Na manhã desta segunda-feira (13), a Avenida Brasil acordou travada — não pelo caos do trânsito de sempre, mas por um grito organizado. Cerca de 100 comerciários ocuparam as pistas de uma das vias mais movimentadas do Rio de Janeiro em protesto contra a escala 6×1, numa ação conduzida pelo Sindicato dos Comerciários do Rio de Janeiro — que representa também trabalhadores de Miguel Pereira e Paty do Alferes — em conjunto com a Central dos Trabalhadores e das Trabalhadoras do Brasil (CTB). A manifestação foi pacífica. O recado, contundente.

“A escala 6×1 escraviza o trabalhador e traz sérios riscos à saúde. Além de prejudicar o convívio com a família, as horas de lazer e interrompe até mesmo a possibilidade do comerciário se dedicar aos estudos e à qualificação profissional”, enfatizou Marcio Ayer, presidente do Sindicato dos Comerciários do Rio de Janeiro.

Trabalhar seis dias seguidos para folgar apenas um: essa é a realidade de milhões de comerciários, balconistas, caixas e repositores que sustentam o varejo do país. A escala 6×1 não é apenas um número — é uma engrenagem de esgotamento. Ela retira do trabalhador o tempo de estar com os filhos, de estudar, de descansar, de simplesmente existir fora do trabalho. O ato desta segunda foi a denúncia pública de um estado permanente de precariedade.

Enquanto patrões e parte da mídia tentam vender a ideia de que reduzir a jornada destruiria a economia, os dados contradizem a narrativa. Estudo do Instituto de Pesquisa Econômica Aplicada (IPEA) aponta que o impacto da redução de 44 para 40 horas semanais seria inferior a 1% do custo operacional das empresas. Menos de 1%. O argumento da inviabilidade econômica cai por terra diante dos números — e fica apenas o que sempre esteve por trás dele: a resistência de quem lucra com o tempo roubado de quem trabalha.

Em publicação nas redes sociais, a CTB do Rio explica que a ocupação das ruas não é “para gerar caos, mas para denunciar o caos que já está instalado na saúde e na vida das famílias brasileiras. A escala 6×1 é uma barreira entre o trabalhador e o seu direito de viver com dignidade, de estar com os filhos, de estudar e de simplesmente descansar”.
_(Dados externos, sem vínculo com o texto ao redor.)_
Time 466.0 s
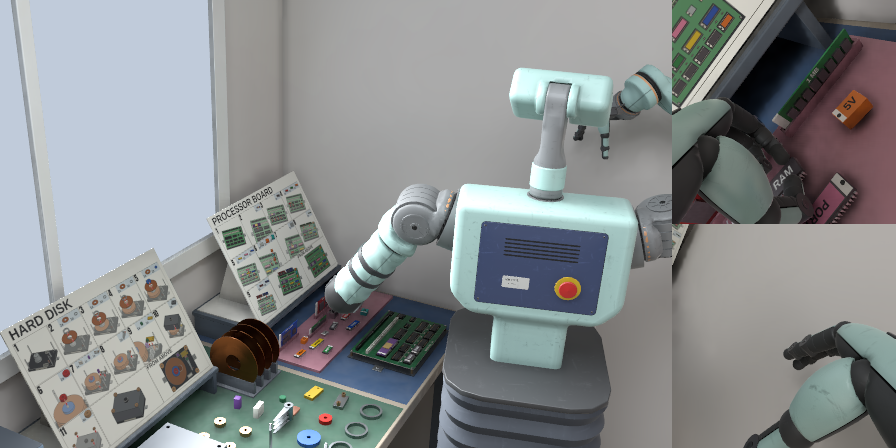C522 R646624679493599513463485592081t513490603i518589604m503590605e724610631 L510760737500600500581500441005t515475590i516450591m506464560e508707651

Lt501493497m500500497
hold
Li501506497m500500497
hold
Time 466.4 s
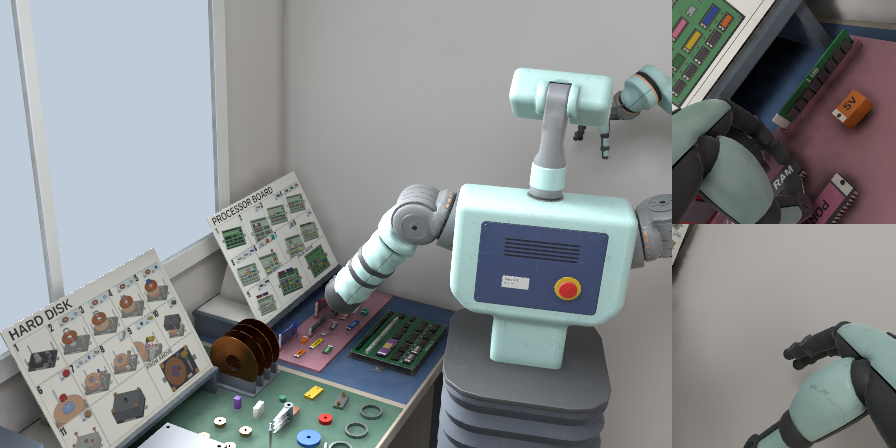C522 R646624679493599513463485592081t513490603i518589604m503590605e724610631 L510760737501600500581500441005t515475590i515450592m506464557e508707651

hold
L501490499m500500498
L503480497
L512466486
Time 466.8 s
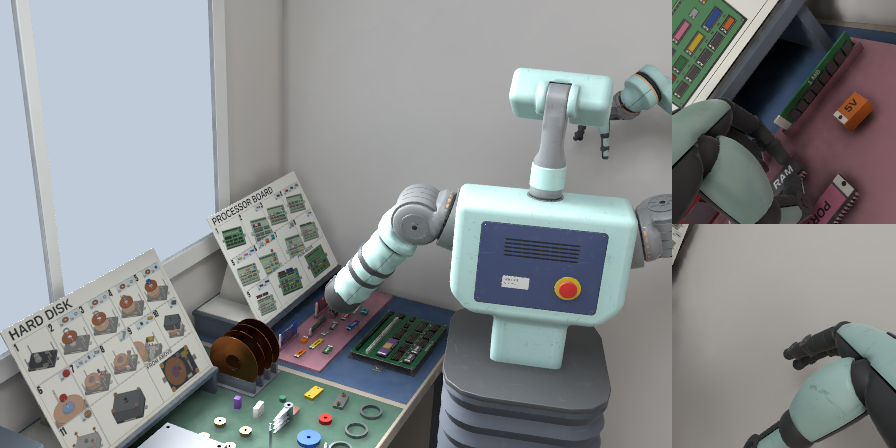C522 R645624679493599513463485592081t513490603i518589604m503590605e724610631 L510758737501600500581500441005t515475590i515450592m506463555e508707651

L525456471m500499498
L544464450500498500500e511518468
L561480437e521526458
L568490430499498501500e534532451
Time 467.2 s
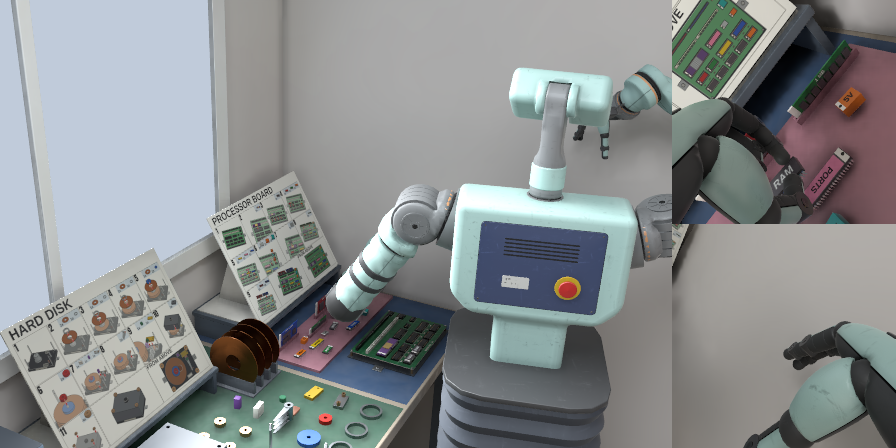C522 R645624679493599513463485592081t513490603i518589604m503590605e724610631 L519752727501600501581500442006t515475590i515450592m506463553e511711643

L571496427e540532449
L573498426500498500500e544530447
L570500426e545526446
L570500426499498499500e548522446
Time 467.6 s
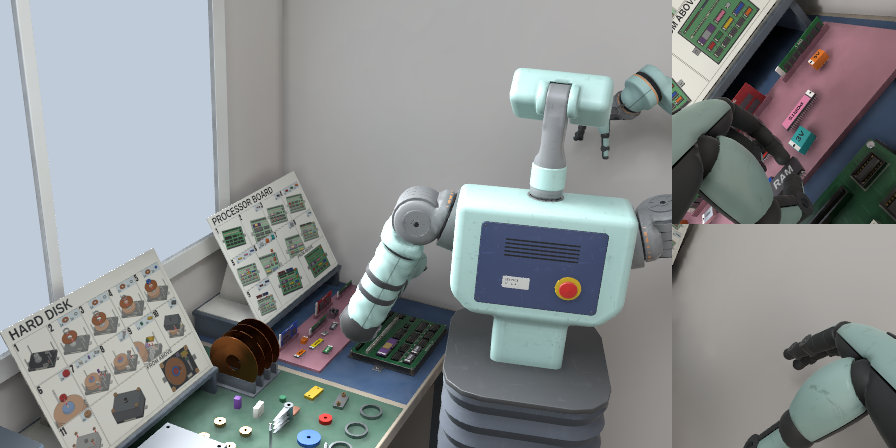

Durante o protesto, parte dos motoristas que passou pelo local demonstrou apoio à mobilização. A ação durou tempo suficiente para ser vista e sentida — e, segundo os próprios organizadores, foi intencionalmente realizada no horário de pico: “É justamente nesse horário que a realidade aparece com mais força: ônibus lotado e cansaço acumulado. O dia nem começou e a gente já está no modo sobrevivência”, afirmou o sindicato em suas redes sociais. O incômodo de alguns minutos no trânsito foi deliberado — porque o problema que os trabalhadores denunciam é diário, sem pausa, sem folga.
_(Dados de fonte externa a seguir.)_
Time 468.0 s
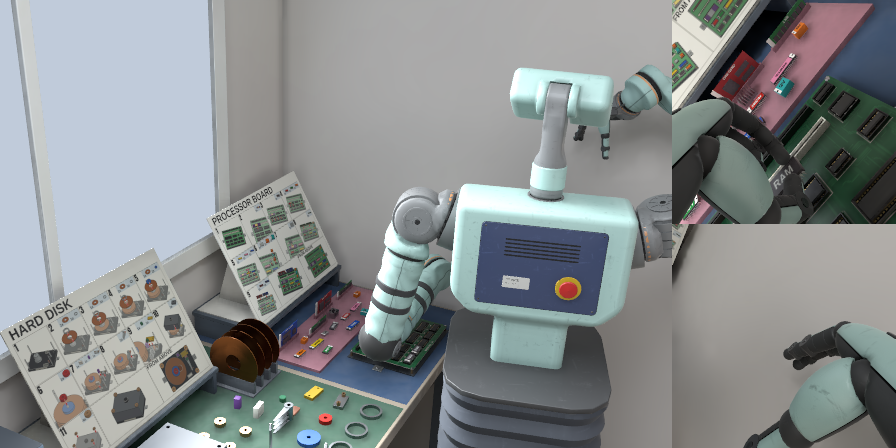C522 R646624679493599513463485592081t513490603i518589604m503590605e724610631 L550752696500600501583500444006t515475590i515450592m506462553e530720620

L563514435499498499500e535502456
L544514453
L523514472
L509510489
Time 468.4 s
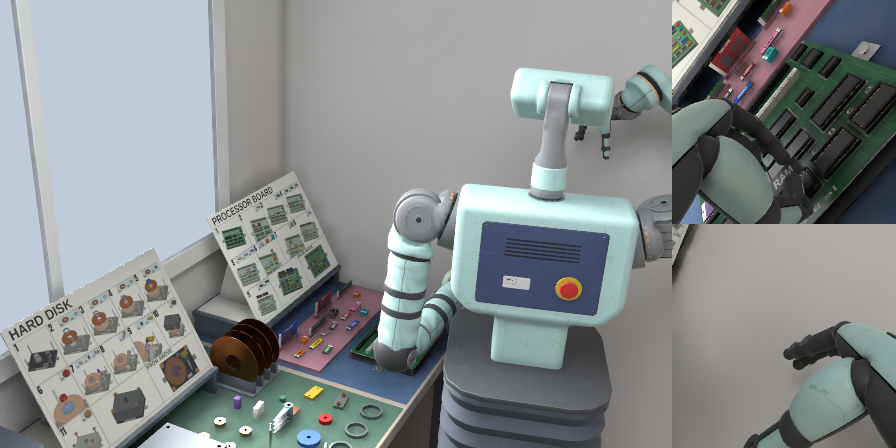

A proposta em discussão no Congresso Nacional é clara: regulamentar a escala 5×2, garantindo duas folgas consecutivas por semana, e reduzir a jornada máxima de 44 para 40 horas semanais. O debate avança — mas a pressão precisa crescer. E é por isso que a luta não para na Avenida Brasil.

Próxima parada: Brasília

Na quarta-feira, 15 de abril, diversas entidades sindicais promovem a Marcha da Classe Trabalhadora na capital federal, com concentração às 8h no Teatro Nacional e caminhada até a Esplanada dos Ministérios. A delegação da CTB do Rio parte para a Conclat já nesta terça (14), onde entregará ao presidente Lula um documento com as principais reivindicações da classe trabalhadora. A luta começou na Avenida Brasil — e vai ecoar no coração do poder.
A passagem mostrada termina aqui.